Tot slot overweegt de rechtbank dat het feit dat Frankrijk zich momenteel in een zogenaamde lockdown situatie bevindt en de grenzen heeft gesloten voor personen van buiten de Europese Unie, niet maakt dat verweerder eisers asielverzoek aan zich moet trekken. De omstandigheden rondom het corona-virus maken niet dat Frankrijk niet meer verantwoordelijk is te achten voor de behandeling van eisers asielaanvraag. Verder is van belang dat de door Frankrijk getroffen maatregelen zoals het sluiten van de buitengrenzen van tijdelijke aard zijn en dat verweerder eisers overdracht naar Frankrijk vooralsnog kan opschorten. Pas indien de overdrachtstermijn dreigt te verstrijken is verweerder gehouden nadere actie te ondernemen. Daar is hier nog geen sprake van.
4.5.
Gelet op al het voorgaande heeft verweerder zich in alle redelijkheid op het standpunt mogen stellen dat er geen aanleiding is het asielverzoek van eiser op grond van artikel 17 van de Dublinverordening aan zich te trekken.
4.6.
Het beroep is ongegrond.
5. Voor een proceskostenveroordeling bestaat geen aanleiding.

Beslissing

De rechtbank verklaart het beroep ongegrond.

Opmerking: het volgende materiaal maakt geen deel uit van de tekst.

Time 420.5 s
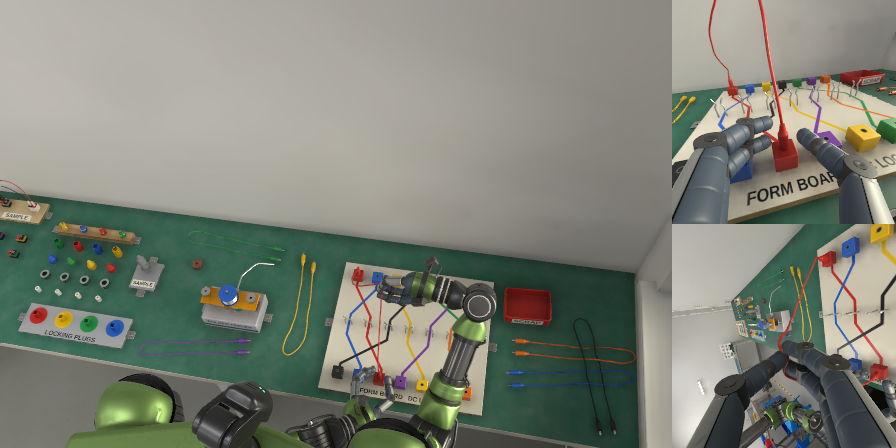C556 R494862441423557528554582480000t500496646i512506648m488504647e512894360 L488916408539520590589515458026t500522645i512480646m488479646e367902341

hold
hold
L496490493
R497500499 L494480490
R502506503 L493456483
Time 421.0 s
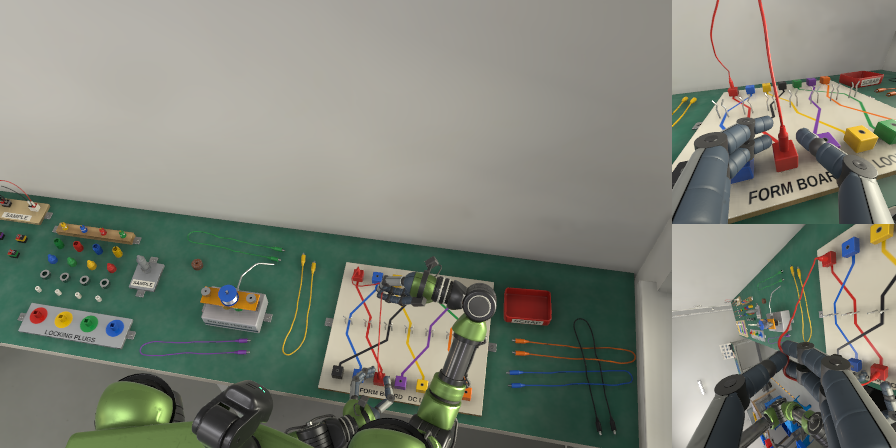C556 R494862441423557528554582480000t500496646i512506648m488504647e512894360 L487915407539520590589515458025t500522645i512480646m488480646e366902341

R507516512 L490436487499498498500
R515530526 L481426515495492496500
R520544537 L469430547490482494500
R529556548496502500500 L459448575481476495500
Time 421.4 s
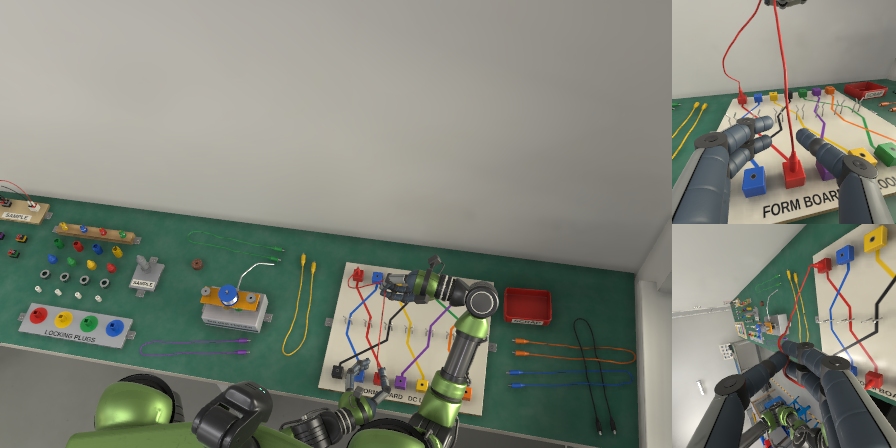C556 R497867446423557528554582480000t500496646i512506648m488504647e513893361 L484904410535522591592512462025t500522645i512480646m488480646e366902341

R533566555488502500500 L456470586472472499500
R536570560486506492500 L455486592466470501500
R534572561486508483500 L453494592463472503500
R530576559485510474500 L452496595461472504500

Deze uitspraak is gedaan door mr. M.V. van Baaren, rechter, in aanwezigheid van mr. L. Meijer, griffier.
Deze uitspraak is openbaar gemaakt door middel van publicatie op www.rechtspraak.nl. Deze uitspraak is aan partijen bekendgemaakt op:
Rechtsmiddel
Tegen deze uitspraak kan hoger beroep worden ingesteld bij de Afdeling bestuursrechtspraak van de Raad van State binnen één week na de dag van bekendmaking.